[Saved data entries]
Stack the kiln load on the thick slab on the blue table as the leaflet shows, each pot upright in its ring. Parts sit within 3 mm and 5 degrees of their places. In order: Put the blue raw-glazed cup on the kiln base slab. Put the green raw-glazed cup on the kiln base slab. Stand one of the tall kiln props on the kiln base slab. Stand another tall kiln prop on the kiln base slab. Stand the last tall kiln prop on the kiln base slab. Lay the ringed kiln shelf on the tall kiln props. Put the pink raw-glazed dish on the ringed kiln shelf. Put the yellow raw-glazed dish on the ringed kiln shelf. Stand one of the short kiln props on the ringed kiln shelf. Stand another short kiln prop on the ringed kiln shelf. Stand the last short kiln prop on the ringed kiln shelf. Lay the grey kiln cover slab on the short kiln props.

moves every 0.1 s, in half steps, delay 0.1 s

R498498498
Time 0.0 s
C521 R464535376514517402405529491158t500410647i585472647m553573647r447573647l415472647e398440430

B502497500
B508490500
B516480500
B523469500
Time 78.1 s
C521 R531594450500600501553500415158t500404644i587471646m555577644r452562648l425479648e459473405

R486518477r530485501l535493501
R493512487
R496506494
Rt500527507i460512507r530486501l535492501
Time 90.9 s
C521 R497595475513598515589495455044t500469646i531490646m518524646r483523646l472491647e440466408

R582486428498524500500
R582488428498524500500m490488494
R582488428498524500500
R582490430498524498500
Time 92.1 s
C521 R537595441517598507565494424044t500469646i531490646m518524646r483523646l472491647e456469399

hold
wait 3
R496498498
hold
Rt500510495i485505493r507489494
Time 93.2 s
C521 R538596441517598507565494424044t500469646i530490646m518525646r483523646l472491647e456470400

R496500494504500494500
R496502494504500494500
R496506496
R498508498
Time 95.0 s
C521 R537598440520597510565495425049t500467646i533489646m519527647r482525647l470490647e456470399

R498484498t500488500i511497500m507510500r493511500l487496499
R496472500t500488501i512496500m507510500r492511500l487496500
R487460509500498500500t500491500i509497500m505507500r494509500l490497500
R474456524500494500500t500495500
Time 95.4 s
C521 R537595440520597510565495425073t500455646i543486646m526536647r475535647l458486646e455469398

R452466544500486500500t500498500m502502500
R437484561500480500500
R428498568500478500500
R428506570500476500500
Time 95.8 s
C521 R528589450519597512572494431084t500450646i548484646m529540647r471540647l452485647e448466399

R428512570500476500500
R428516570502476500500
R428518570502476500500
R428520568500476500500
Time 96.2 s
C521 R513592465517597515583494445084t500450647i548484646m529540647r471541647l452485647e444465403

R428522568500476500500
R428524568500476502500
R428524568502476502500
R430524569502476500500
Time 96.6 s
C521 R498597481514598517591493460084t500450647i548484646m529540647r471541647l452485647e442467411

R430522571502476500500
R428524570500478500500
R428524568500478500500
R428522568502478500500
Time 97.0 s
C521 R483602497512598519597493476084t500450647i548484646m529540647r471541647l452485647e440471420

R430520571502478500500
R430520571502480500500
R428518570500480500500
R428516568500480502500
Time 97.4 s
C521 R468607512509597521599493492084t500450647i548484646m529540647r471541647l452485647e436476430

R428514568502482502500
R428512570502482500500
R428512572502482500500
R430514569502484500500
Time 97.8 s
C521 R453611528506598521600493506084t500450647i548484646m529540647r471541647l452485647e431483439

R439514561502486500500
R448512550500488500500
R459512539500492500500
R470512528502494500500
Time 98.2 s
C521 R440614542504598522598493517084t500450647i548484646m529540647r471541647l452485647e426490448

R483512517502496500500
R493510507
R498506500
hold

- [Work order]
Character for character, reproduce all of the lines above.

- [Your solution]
Stack the kiln load on the thick slab on the blue table as the leaflet shows, each pot upright in its ring. Parts sit within 3 mm and 5 degrees of their places. In order: Put the blue raw-glazed cup on the kiln base slab. Put the green raw-glazed cup on the kiln base slab. Stand one of the tall kiln props on the kiln base slab. Stand another tall kiln prop on the kiln base slab. Stand the last tall kiln prop on the kiln base slab. Lay the ringed kiln shelf on the tall kiln props. Put the pink raw-glazed dish on the ringed kiln shelf. Put the yellow raw-glazed dish on the ringed kiln shelf. Stand one of the short kiln props on the ringed kiln shelf. Stand another short kiln prop on the ringed kiln shelf. Stand the last short kiln prop on the ringed kiln shelf. Lay the grey kiln cover slab on the short kiln props.

moves every 0.1 s, in half steps, delay 0.1 s

R498498498
Time 0.0 s
C521 R464535376514517402405529491158t500410647i585472647m553573647r447573647l415472647e398440430

B502497500
B508490500
B516480500
B523469500
Time 78.1 s
C521 R531594450500600501553500415158t500404644i587471646m555577644r452562648l425479648e459473405

R486518477r530485501l535493501
R493512487
R496506494
Rt500527507i460512507r530486501l535492501
Time 90.9 s
C521 R497595475513598515589495455044t500469646i531490646m518524646r483523646l472491647e440466408

R582486428498524500500
R582488428498524500500m490488494
R582488428498524500500
R582490430498524498500
Time 92.1 s
C521 R537595441517598507565494424044t500469646i531490646m518524646r483523646l472491647e456469399

hold
wait 3
R496498498
hold
Rt500510495i485505493r507489494
Time 93.2 s
C521 R538596441517598507565494424044t500469646i530490646m518525646r483523646l472491647e456470400

R496500494504500494500
R496502494504500494500
R496506496
R498508498
Time 95.0 s
C521 R537598440520597510565495425049t500467646i533489646m519527647r482525647l470490647e456470399

R498484498t500488500i511497500m507510500r493511500l487496499
R496472500t500488501i512496500m507510500r492511500l487496500
R487460509500498500500t500491500i509497500m505507500r494509500l490497500
R474456524500494500500t500495500
Time 95.4 s
C521 R537595440520597510565495425073t500455646i543486646m526536647r475535647l458486646e455469398

R452466544500486500500t500498500m502502500
R437484561500480500500
R428498568500478500500
R428506570500476500500
Time 95.8 s
C521 R528589450519597512572494431084t500450646i548484646m529540647r471540647l452485647e448466399

R428512570500476500500
R428516570502476500500
R428518570502476500500
R428520568500476500500
Time 96.2 s
C521 R513592465517597515583494445084t500450647i548484646m529540647r471541647l452485647e444465403

R428522568500476500500
R428524568500476502500
R428524568502476502500
R430524569502476500500
Time 96.6 s
C521 R498597481514598517591493460084t500450647i548484646m529540647r471541647l452485647e442467411

R430522571502476500500
R428524570500478500500
R428524568500478500500
R428522568502478500500
Time 97.0 s
C521 R483602497512598519597493476084t500450647i548484646m529540647r471541647l452485647e440471420

R430520571502478500500
R430520571502480500500
R428518570500480500500
R428516568500480502500
Time 97.4 s
C521 R468607512509597521599493492084t500450647i548484646m529540647r471541647l452485647e436476430

R428514568502482502500
R428512570502482500500
R428512572502482500500
R430514569502484500500
Time 97.8 s
C521 R453611528506598521600493506084t500450647i548484646m529540647r471541647l452485647e431483439

R439514561502486500500
R448512550500488500500
R459512539500492500500
R470512528502494500500
Time 98.2 s
C521 R440614542504598522598493517084t500450647i548484646m529540647r471541647l452485647e426490448

R483512517502496500500
R493510507
R498506500
hold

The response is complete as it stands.